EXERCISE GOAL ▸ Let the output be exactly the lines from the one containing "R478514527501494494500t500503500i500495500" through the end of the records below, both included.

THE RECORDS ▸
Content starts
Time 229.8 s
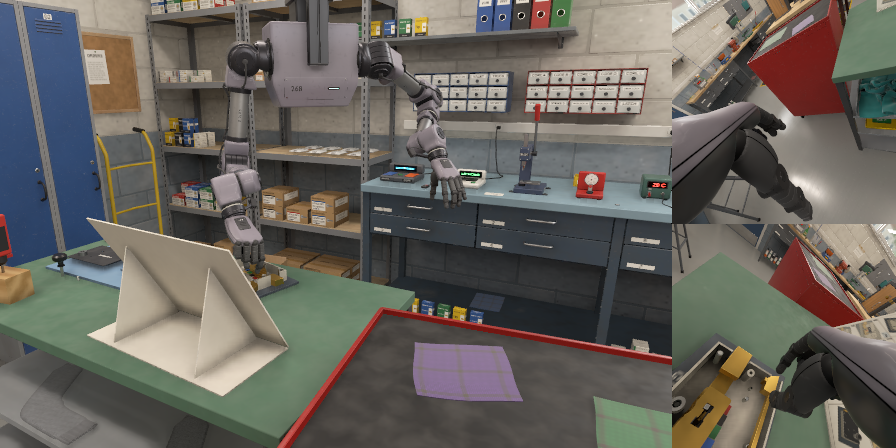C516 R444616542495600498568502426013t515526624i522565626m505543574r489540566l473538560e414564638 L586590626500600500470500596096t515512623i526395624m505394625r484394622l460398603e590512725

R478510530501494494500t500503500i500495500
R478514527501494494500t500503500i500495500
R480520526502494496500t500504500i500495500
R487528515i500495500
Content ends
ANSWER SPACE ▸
R478514527501494494500t500503500i500495500
R480520526502494496500t500504500i500495500
R487528515i500495500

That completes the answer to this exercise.